The dimension/scan equipment captures and stores the box dimensions and barcode information for revenue recovery purposes. An additional requirement (and component to the new functionality) is to take the box and barcode coordinate information and pass it to the vision system 424, comprising a first camera 424a and a second camera 424b.

Integration with Vision System

The coordinate information is stored and tracked through the input of a tachometer 426 which can be provided to the integration system 750. The tachometer 426 measures the movement of the belt 302. Through integrating the tachometer with the coordinate information, the corners of the box and barcode location can be tracked along the belt.

Mounted after the dimensioning/scanning equipment are cameras 424, the numbers of vision units are dependent on the size of the belt.

As the freight/boxes move down the belt images of the belt 302 with freight/boxes is captured by the camera 424a. Images are taken at regular intervals and stored in the integration system 750. Software is then used to take the coordinate information from the dimensioner/scanner unit and overlay it with the image from the vision camera.

FIG. 5a represents the image taken by the vision system 424. FIG. 5b represents the information passed by the dimensioner 420. FIG. 5c represents the integration of the tachometer information and the resulting combination of both sets of information.

The resulting image of FIG. 5c allows boxes being processed in chaos to be identified in an image. In image of FIG. 5c the Xs represent the barcode information (unique identification of each box) and the available dimensional information.

Sort Location Identification

With each box clearly identified in the image from the combination of dimensional scan and image information the process can now start sorting.
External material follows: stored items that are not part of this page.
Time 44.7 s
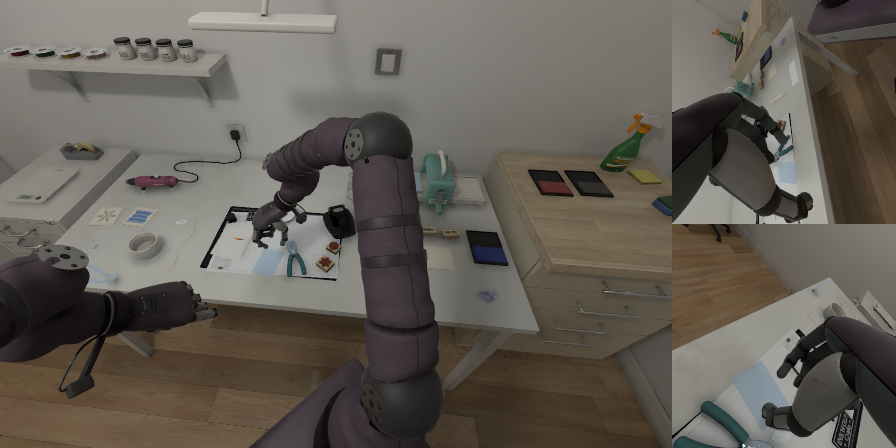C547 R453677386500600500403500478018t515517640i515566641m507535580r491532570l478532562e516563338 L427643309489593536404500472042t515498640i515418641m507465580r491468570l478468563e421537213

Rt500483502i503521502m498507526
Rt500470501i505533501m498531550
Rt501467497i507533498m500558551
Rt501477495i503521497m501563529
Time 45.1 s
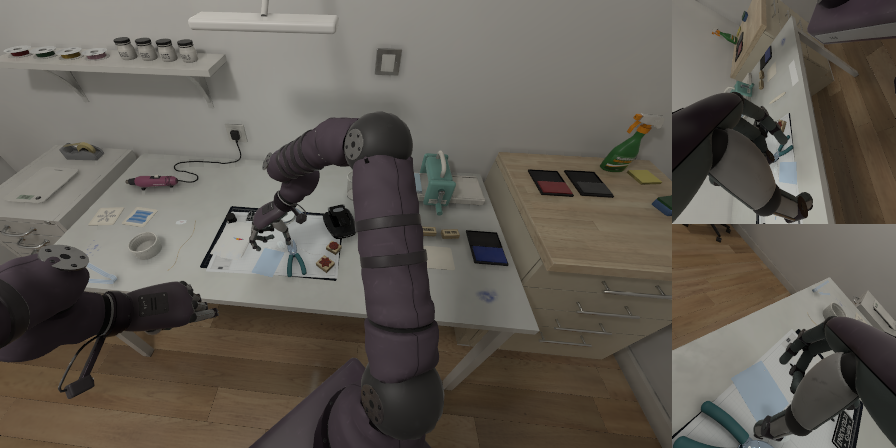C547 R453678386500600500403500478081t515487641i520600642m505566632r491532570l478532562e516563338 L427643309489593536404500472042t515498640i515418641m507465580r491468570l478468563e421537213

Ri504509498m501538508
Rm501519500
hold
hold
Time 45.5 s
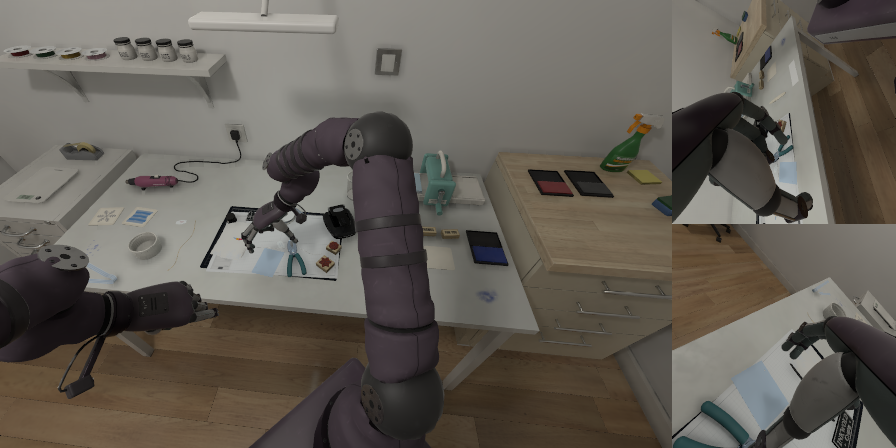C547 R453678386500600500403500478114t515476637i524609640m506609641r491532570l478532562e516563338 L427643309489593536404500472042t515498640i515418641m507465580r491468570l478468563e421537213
By pulling and integrating the information from Pre-sort Identification Phase, that information can now be married to the barcode, dimensions and parcel image. This is then represented to the sorters on a video screen as shown in FIG. 6 providing a color coded overlay of the boxes. The vision image camera output coupled with the color coded and labelled destination allows the user to select a package and understand final destination location. The city associated with the destination of each package would be color coded, for example all packages destined for Calgary would be yellow 602, Montreal would be red 604, Toronto would be Blue 606, and Vancouver would be Brown 608.

Successful Sort Feedback

The system does not just know the final destination of the package but also knows when the package is removed from the belt and to know that particular package was placed on the appropriate sort location destination.

FIG. 7 represents a typical sort setup. Sort setups can range in number of sort locations 710, 712, 714, 718, 720 depending on the company and sortation requirements for a particular building. Each sort location has an indicator light 711, 713, 715, 719, 722 to identify to the operator where the package should be placed. These locations will all be configurable but for the sake of this example a six position sort is shown.
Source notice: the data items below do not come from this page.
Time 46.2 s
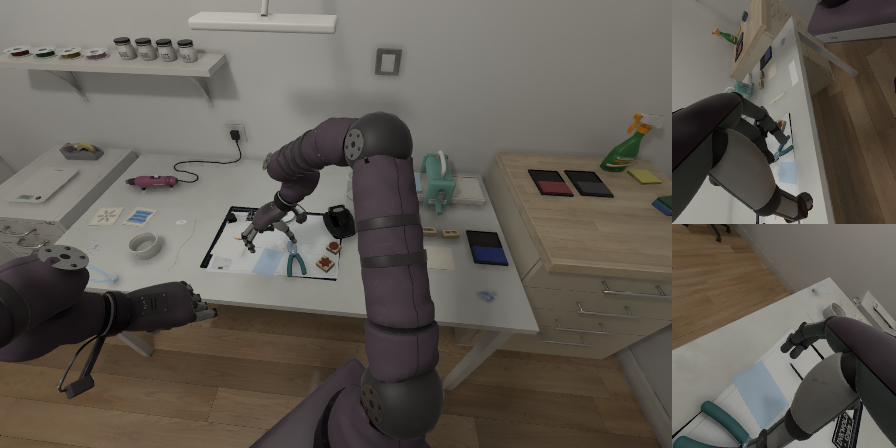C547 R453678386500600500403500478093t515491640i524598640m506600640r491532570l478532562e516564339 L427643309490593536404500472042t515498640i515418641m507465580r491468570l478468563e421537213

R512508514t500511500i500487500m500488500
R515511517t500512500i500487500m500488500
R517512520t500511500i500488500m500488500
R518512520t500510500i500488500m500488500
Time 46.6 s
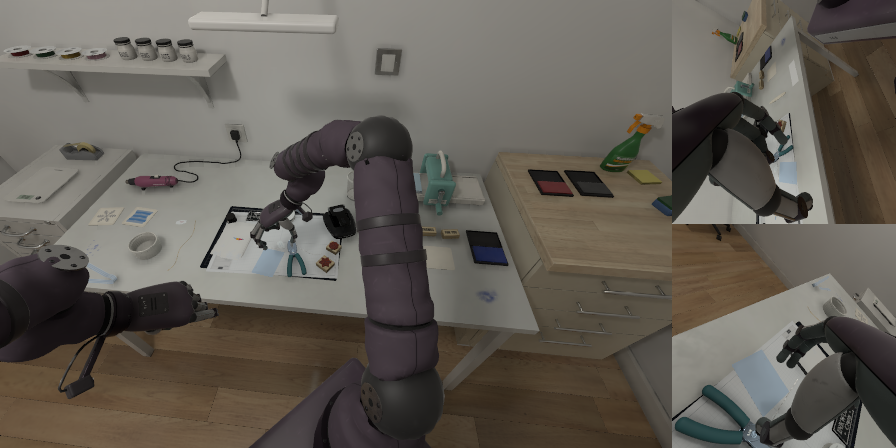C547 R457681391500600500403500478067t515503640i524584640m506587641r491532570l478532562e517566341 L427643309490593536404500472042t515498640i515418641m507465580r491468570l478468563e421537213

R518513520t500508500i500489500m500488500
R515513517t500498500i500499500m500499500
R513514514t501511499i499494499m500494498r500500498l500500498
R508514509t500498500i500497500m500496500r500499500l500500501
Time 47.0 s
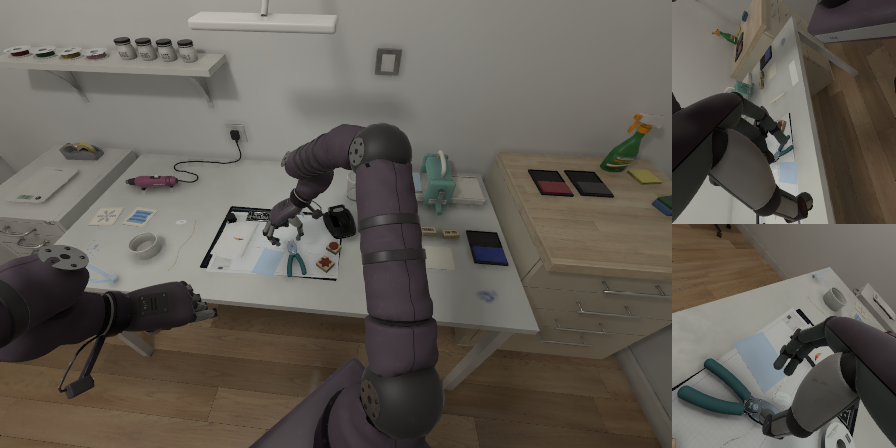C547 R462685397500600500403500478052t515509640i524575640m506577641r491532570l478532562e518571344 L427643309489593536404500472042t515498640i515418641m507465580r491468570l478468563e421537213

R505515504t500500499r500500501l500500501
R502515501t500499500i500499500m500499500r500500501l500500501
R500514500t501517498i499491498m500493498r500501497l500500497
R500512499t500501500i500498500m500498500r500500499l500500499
Recognizing a Package has been Removed

For the system to recognize a package has been removed the vision system camera 424b is initiated. The vision video selection camera 424b captures images of the belt. This camera is configured to focus on the color of the belt. If there is a box on the belt this color differentiation is noted and recognized by the camera. FIG. 8a highlights this variation and represents a top down view of what is happening on the belt. FIG. 8b represents what the vision selection camera sees. Although two cameras are described the functions may be provided by a single camera.
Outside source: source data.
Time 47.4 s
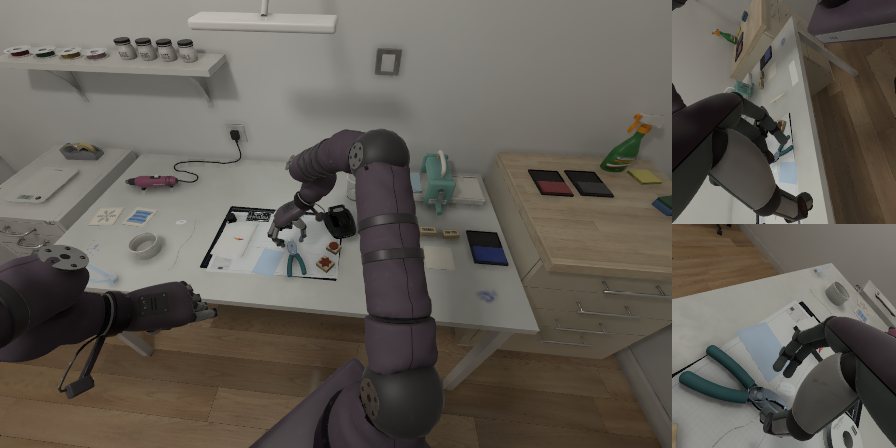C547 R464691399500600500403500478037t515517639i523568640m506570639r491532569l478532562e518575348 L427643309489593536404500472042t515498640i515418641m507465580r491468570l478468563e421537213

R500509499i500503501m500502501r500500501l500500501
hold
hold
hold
The vision selection camera sends this data to an integration system 750. The integration system 750 is networked with the scanning unit 422, dimensioner 420 via dim/scan integration PC 421 or a computer interface. The integration software executed by the integration system 750 provides control/instructions for the sort locations 710, 712, 714, 718, 720 for enabling the indicator associated indicator lights 711, 713, 715, 719, 722 and receiving information from the associated scales. The integration computer comprises at least a processor, memory and network interface for provide wired network capability but may also provide directly or indirectly wireless interfaces with components of the system or for receiving date from input device or the operator. The integration computer then overlays this data with the data from the dimensioner 420 and scan system 422 (box and barcode coordinates). When a box is removed, the vision selection camera identifies a change in the color variation as seen in FIG. 8c (shown in greyscale with identified colors). The integration system knows that the parcel that has been removed because of an output from the vision selection camera. The integration system 750 now associates this information with the information on the sort screen as seen FIG. 8d and is provided on a video display 760 visible to the sorter which may also provide a touch interface to enable the operator to select page and request identification of associated sort location. The package that has been removed is destined for Toronto. Alternatively a smartphone or tablet device 762 may be utilized to display output from the system to identify real-time sort schema to the operator.

Once the system recognizes which destination the removed box is destined for, the system turns on a light 713 as shown in FIG. 9 to identify this location to the operator. Each destination location rests on a scale. The scale associated with each sort location knows the box has been placed onto the correct sort destination so long as the scale in question receives a weight increase.

As shown in FIG. 10, as new packages are added to the different destinations, there is a verification the box has been sorted correctly. If a box is sorted incorrectly (placed on the wrong sortation destination location) an alert is sent to the user through the graphical interface.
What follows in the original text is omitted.